Covered employers must provide paid time off for both “sick” and “safe” time to be used for the following:
- An employee’s own illness or medical care, including an employee’s own mental or physical illness, injury, or health condition; for medical diagnosis, care, or treatment; or for preventative medical care. Absence is permitted for reasons more broad than the definition of “serious health condition” under the federal Family and Medical Leave Act (FMLA).
- A family member’s illness or medical care, including a family member’s mental or physical illness, injury. or health condition; for medical diagnosis, care, or treatment; or for preventative medical care. (“Family members” include an employee’s child, stepchild, spouse, registered domestic partner, parent, parent-in-law, or grandparent.) Absence is permitted for reasons more broad than the definition of “serious health condition” under the FMLA.
- The closure of employee’s place of business due to an order of a public official because of an infectious agent, biological toxin, or hazardous material.
- The closure of a school or place of care of an employee’s child, stepchild, legal ward, or person to whom the employee stands in loco parentis.
- For reasons relating to domestic violence, sexual assault, or stalking, including seeking or obtaining for a family or household member, legal or law enforcement assistance, treatment by a health care provider, social services, mental health counseling, safety planning, relocation, or other actions to increase safety.

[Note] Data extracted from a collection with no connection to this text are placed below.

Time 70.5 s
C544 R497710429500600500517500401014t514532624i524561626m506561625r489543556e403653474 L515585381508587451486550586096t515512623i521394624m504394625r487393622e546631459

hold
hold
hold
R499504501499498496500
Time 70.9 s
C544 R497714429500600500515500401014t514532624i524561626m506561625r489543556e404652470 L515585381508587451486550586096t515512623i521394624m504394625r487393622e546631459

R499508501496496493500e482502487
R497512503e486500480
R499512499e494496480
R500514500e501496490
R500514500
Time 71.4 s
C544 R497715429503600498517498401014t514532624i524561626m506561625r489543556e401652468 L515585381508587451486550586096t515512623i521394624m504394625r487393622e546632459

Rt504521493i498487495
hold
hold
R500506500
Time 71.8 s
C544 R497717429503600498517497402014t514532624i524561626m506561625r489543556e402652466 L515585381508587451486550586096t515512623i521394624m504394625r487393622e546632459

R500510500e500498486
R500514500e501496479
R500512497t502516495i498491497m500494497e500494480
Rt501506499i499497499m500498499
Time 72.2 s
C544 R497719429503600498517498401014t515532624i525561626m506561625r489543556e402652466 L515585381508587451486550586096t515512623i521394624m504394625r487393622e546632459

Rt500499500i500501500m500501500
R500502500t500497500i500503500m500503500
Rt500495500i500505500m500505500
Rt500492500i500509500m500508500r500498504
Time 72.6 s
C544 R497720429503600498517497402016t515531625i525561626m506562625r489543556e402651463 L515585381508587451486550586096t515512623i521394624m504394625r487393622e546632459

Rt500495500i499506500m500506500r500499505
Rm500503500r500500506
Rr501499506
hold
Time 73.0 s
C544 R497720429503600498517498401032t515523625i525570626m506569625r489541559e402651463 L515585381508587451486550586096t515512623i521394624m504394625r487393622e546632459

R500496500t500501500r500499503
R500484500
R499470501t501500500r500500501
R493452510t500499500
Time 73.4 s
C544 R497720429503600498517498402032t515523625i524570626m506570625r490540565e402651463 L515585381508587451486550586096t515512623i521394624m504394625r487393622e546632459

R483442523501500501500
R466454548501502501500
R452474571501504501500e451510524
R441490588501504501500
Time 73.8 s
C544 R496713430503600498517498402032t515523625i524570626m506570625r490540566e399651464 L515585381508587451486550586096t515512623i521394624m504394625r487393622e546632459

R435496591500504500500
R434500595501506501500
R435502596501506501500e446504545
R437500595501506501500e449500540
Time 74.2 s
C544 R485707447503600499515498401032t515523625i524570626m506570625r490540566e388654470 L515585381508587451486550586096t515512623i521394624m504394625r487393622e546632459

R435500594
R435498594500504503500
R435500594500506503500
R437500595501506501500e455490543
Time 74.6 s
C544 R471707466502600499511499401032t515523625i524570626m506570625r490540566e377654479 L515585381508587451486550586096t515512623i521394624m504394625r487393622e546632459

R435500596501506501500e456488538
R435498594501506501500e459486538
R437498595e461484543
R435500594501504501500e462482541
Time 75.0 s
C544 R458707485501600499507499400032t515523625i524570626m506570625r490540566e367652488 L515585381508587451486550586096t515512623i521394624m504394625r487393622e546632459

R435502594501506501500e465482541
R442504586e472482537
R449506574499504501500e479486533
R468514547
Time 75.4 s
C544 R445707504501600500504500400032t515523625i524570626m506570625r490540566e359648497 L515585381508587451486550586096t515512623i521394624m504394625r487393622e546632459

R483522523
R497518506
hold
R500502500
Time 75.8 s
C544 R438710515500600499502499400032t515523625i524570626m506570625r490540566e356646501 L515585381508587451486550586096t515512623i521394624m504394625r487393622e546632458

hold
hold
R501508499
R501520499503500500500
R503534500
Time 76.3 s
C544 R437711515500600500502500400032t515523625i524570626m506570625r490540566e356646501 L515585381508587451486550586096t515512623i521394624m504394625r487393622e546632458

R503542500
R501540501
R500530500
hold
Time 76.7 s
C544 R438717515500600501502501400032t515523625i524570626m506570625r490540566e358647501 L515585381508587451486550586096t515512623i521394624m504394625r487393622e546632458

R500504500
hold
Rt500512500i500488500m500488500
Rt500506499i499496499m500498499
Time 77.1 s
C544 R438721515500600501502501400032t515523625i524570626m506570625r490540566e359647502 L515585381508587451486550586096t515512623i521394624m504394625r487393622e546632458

“Family or household member” includes spouses, domestic partners, former spouses, former domestic partners, persons who have a child in common, adult persons related by blood or marriage, adult persons who are residing together or who have resided together in the past, persons 16 years of age and older who are presently residing together, or who have resided together in the past and have had a dating relationship, persons 16 years of age and older who have had a dating relationship, and persons who have a biological or legal parent-child relationship, including stepparents and stepchildren and grandparents and grandchildren.
What Advance Notice May an Employer Require?
The ordinance states that sick and safe leave “shall be provided upon the request of an employee.” Employees may be required to comply with an employer’s customary notice and procedural requirements for absences and requesting leave, but such requirements must not conflict with the purposes for which the leave is needed.
What Documentation May an Employer Require?
Employers may only request documentation of the need for sick or safe leave after an employee has been absent for three consecutive days. For sick leave, an employer may require reasonable medical documentation, A health care provider’s note stating that sick time is necessary is sufficient, and the employer may not require an explanation of the nature of the illness. For use of more than three consecutive days of safe time, the employer may require verification of the closure order, or verification that the employee or family or household member is a victim of domestic violence, sexual assault, or stalking and that the leave is for a reason covered by the ordinance.
How Should an Employer Notify Employees?
Employers must give notice to employees of their rights under the new law, which may be through the employee handbook or other written or electronic means. In addition, employers must provide a written statement to employees of the amount of paid time available to them each time wages are paid. Administratively, the simplest way to accomplish this requirement is to include the leave on employee pay stubs.
What Else Should an Employer Know?
The ordinance contains special provisions relating to employees of new businesses, and employees who separate and are re-hired within seven months. Individuals who bring a lawsuit under the ordinance may seek reinstatement, back pay, lost benefits, attorneys’ fees, and damages for humiliation and mental suffering not to exceed $10,000. The ordinance is enforced by the Seattle Office for Civil Rights.